On Thu, Jan 02, 2020 at 10:52:08AM -0500, Waiman Long wrote:
> Depending on the workloads, the following circular locking dependency
> warning between sb_internal (a percpu rwsem) and fs_reclaim (a pseudo
> lock) may show up:
>
> ======================================================
> WARNING: possible circular locking dependency detected
> 5.0.0-rc1+ #60 Tainted: G W
> ------------------------------------------------------
> fsfreeze/4346 is trying to acquire lock:
> 0000000026f1d784 (fs_reclaim){+.+.}, at:
> fs_reclaim_acquire.part.19+0x5/0x30
>
> but task is already holding lock:
> 0000000072bfc54b (sb_internal){++++}, at: percpu_down_write+0xb4/0x650
>
> which lock already depends on the new lock.
> :
> Possible unsafe locking scenario:
>
> CPU0 CPU1
> ---- ----
> lock(sb_internal);
> lock(fs_reclaim);
> lock(sb_internal);
> lock(fs_reclaim);
>
> *** DEADLOCK ***
>
> 4 locks held by fsfreeze/4346:
> #0: 00000000b478ef56 (sb_writers#8){++++}, at: percpu_down_write+0xb4/0x650
> #1: 000000001ec487a9 (&type->s_umount_key#28){++++}, at: freeze_super+0xda/0x290
> #2: 000000003edbd5a0 (sb_pagefaults){++++}, at: percpu_down_write+0xb4/0x650
> #3: 0000000072bfc54b (sb_internal){++++}, at: percpu_down_write+0xb4/0x650
>
> stack backtrace:
> Call Trace:
> dump_stack+0xe0/0x19a
> print_circular_bug.isra.10.cold.34+0x2f4/0x435
> check_prev_add.constprop.19+0xca1/0x15f0
> validate_chain.isra.14+0x11af/0x3b50
> __lock_acquire+0x728/0x1200
> lock_acquire+0x269/0x5a0
> fs_reclaim_acquire.part.19+0x29/0x30
> fs_reclaim_acquire+0x19/0x20
> kmem_cache_alloc+0x3e/0x3f0
> kmem_zone_alloc+0x79/0x150
> xfs_trans_alloc+0xfa/0x9d0
> xfs_sync_sb+0x86/0x170
> xfs_log_sbcount+0x10f/0x140
> xfs_quiesce_attr+0x134/0x270
> xfs_fs_freeze+0x4a/0x70
> freeze_super+0x1af/0x290
> do_vfs_ioctl+0xedc/0x16c0
> ksys_ioctl+0x41/0x80
> __x64_sys_ioctl+0x73/0xa9
> do_syscall_64+0x18f/0xd23
> entry_SYSCALL_64_after_hwframe+0x49/0xbe
>
> According to Dave Chinner:
>
> Freezing the filesystem, after all the data has been cleaned.

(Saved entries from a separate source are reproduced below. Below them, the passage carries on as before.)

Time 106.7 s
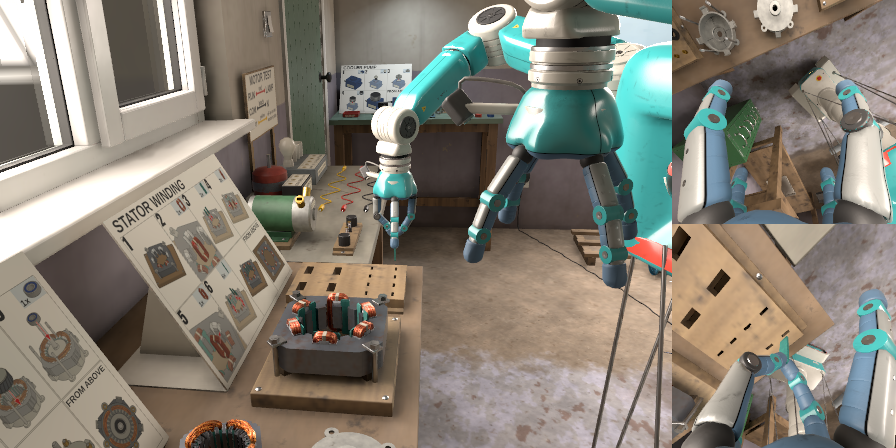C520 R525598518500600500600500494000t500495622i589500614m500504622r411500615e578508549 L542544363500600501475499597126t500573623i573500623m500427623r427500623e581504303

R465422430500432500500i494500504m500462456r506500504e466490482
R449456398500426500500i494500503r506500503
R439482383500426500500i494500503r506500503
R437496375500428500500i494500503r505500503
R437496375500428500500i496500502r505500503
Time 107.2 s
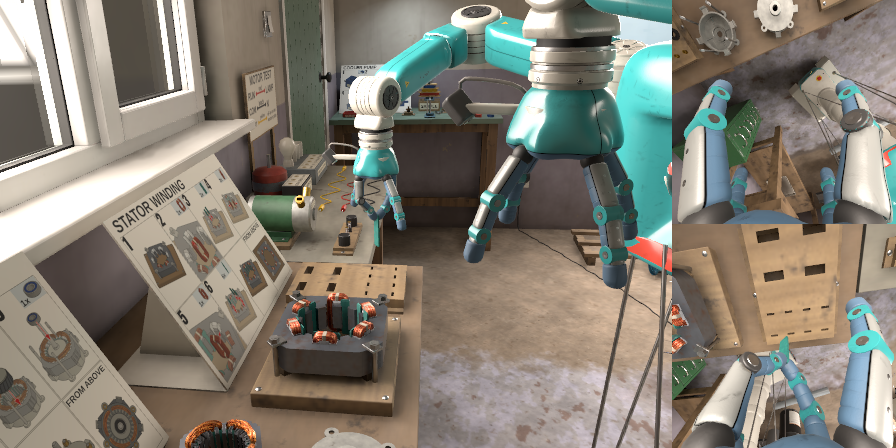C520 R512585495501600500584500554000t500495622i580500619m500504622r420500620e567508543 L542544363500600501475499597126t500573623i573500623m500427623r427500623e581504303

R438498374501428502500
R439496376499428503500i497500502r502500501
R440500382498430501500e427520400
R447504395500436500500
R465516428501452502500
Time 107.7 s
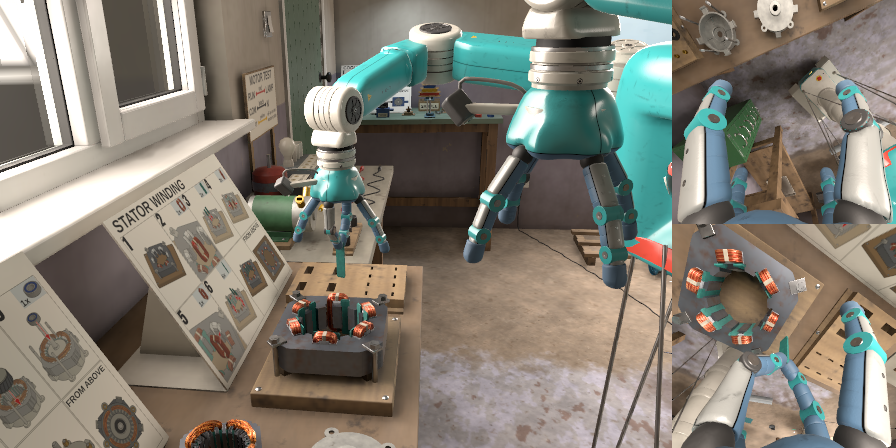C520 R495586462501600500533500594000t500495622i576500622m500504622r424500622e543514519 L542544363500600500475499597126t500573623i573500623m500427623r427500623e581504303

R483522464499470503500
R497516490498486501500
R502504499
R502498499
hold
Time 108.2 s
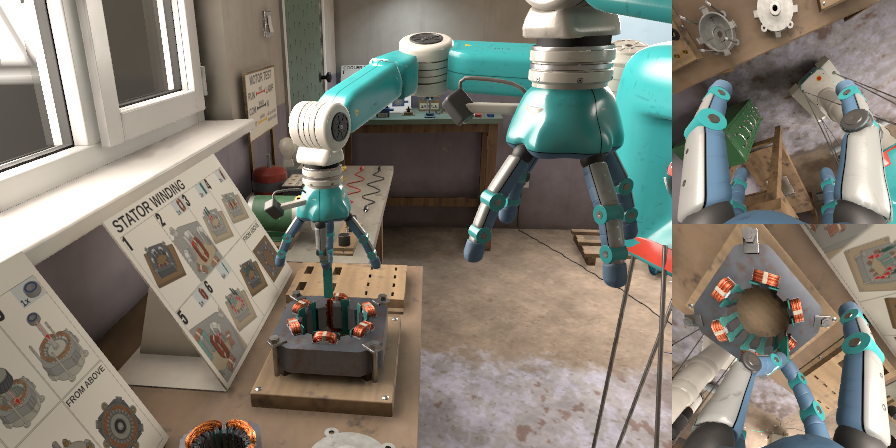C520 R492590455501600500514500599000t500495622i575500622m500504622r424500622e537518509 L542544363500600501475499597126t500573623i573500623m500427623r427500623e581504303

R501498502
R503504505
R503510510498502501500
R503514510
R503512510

IOWs
> memory reclaim will never run the above writeback path when
> the freeze process is trying to allocate a transaction here because
> there are no dirty data pages in the filesystem at this point.
>
> Indeed, this xfs_sync_sb() path sets XFS_TRANS_NO_WRITECOUNT so that
> it /doesn't deadlock/ by taking freeze references for the
> transaction. We've just drained all the transactions
> in progress and written back all the dirty metadata, too, and so the
> filesystem is completely clean and only needs the superblock to be
> updated to complete the freeze process. And to do that, it does not
> take a freeze reference because calling sb_start_intwrite() here
> would deadlock.
>
> IOWs, this is a false positive, caused by the fact that
> xfs_trans_alloc() is called from both above and below memory reclaim
> as well as within /every level/ of freeze processing. Lockdep is
> unable to describe the staged flush logic in the freeze process that
> prevents deadlocks from occurring, and hence we will pretty much
> always see false positives in the freeze path....
>
> Perhaps breaking the fs_reclaim pseudo lock into a per filesystem lock
> may fix the issue. However, that will greatly complicate the logic and
> may not be worth it.
ANd it won't work, because now we'll just get lockedp warnings on
the per-fs reclaim lockdep context.
> Another way to fix it is to disable the taking of the fs_reclaim
> pseudo lock when in the freezing code path as a reclaim on the freezed
> filesystem is not possible as stated above. This patch takes this
> approach by setting the __GFP_NOLOCKDEP flag in the slab memory
> allocation calls when the filesystem has been freezed.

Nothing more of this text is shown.